Ketika dicek, terlihat api sudah membesar dan membakar barang-barang yang berada di dalam gudang, termasuk oven dan ribuan telur bebek yang sedang dalam proses penetasan.
"Ini kan gudang tempat penyimpanan telur, oven penetasan telur. Tadi pagi sebelum saya tinggal kerja, saya cek dulu, semuanya normal seperti biasa. Tapi sekitar jam 10.30, Bapak dengar suara ledakan. Saat dicek, ternyata sudah terbakar," ujar Edi Prayitno.
Warga yang mengetahui kejadian itu sempat melakukan upaya pemadaman secara manual. Namun karena kobaran api terus membesar dan membakar atap bangunan, mereka kemudian menghubungi Dinas Pemadam Kebakaran dan Penyelamatan (DPKP) Tulungagung.

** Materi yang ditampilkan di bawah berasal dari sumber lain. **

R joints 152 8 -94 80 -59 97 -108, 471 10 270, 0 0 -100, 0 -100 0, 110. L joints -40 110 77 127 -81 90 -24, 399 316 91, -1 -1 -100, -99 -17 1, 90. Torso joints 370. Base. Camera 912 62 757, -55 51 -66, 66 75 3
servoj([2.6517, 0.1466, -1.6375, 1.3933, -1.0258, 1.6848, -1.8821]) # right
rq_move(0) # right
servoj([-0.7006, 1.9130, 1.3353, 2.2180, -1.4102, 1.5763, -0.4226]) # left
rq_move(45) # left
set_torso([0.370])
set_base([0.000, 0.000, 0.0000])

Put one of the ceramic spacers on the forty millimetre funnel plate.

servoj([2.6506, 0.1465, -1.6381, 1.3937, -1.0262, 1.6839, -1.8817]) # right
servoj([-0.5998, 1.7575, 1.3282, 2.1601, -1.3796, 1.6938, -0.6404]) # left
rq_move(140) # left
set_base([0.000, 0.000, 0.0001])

Petugas menerima laporan kebakaran pada pukul 11.55 WIB dan langsung meluncur ke lokasi dengan mengerahkan dua unit mobil pemadam dan satu truk penyuplai air. Mereka tiba di lokasi pukul 12.25 WIB dan berhasil memadamkan api sekitar pukul 12.45 WIB.
"Kita menerima laporan kebakaran di daerah Tanggulturus, tepatnya di gudang dan oven penetasan telur. Di dalam bangunan itu ada sekitar 1.000 telur dan satu unit genset. Dugaan sementara, kebakaran disebabkan korsleting listrik. Kami mengerahkan tiga kendaraan, dua unit pemadam dan satu suplai air," jelas Bambang Pidekso, Kepala Seksi Operasional DPKP Tulungagung.

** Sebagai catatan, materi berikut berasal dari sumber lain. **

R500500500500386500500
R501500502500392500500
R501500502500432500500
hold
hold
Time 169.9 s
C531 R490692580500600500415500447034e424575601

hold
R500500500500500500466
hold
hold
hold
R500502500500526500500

Bambang menambahkan, proses pemadaman berjalan lancar meski sempat terkendala jarak tempuh menuju lokasi yang cukup jauh, sekitar 25 menit dari markas Damkar. Petugas juga memastikan tidak ada korban jiwa maupun luka dalam peristiwa ini.

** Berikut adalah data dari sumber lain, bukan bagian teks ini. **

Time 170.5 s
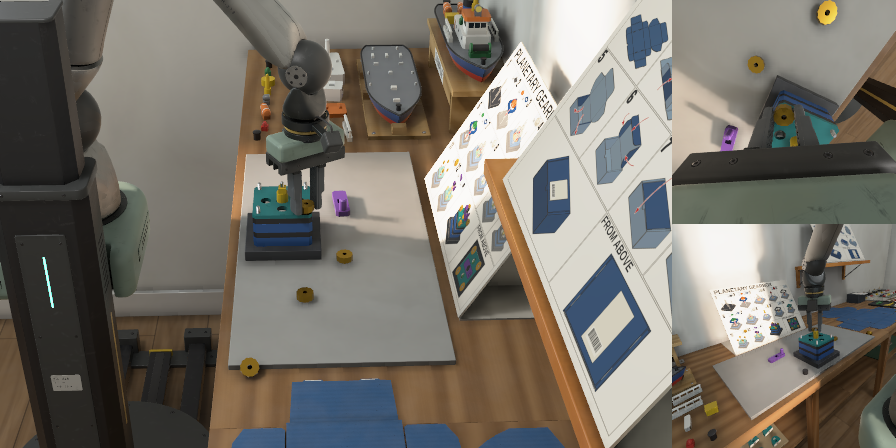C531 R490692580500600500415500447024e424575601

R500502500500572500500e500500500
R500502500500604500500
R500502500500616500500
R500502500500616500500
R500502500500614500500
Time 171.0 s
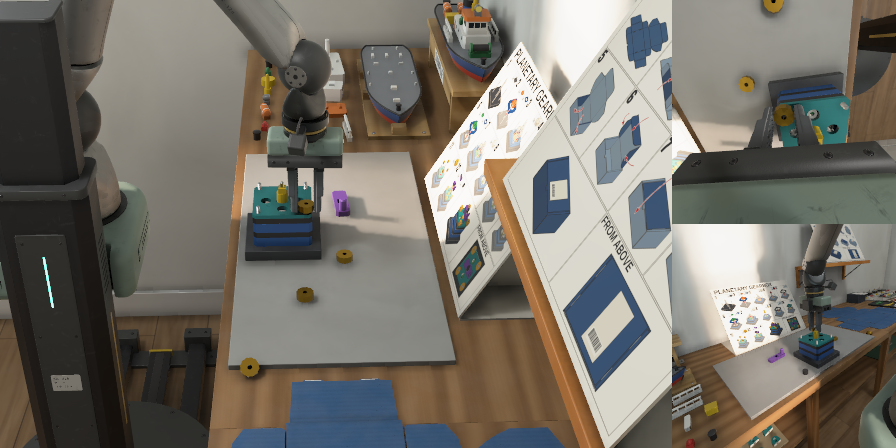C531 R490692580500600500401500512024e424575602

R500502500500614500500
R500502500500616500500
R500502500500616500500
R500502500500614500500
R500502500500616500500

Selain membakar bangunan, api juga menghanguskan barang-barang di dalam gudang, di antaranya oven penetasan telur, 1.000 butir telur bebek, dan satu unit genset.
Total kerugian ditaksir mencapai Rp100 juta. Sementara itu, rumah induk berhasil diselamatkan dari jilatan api berkat bantuan warga dan kecepatan tim Damkar.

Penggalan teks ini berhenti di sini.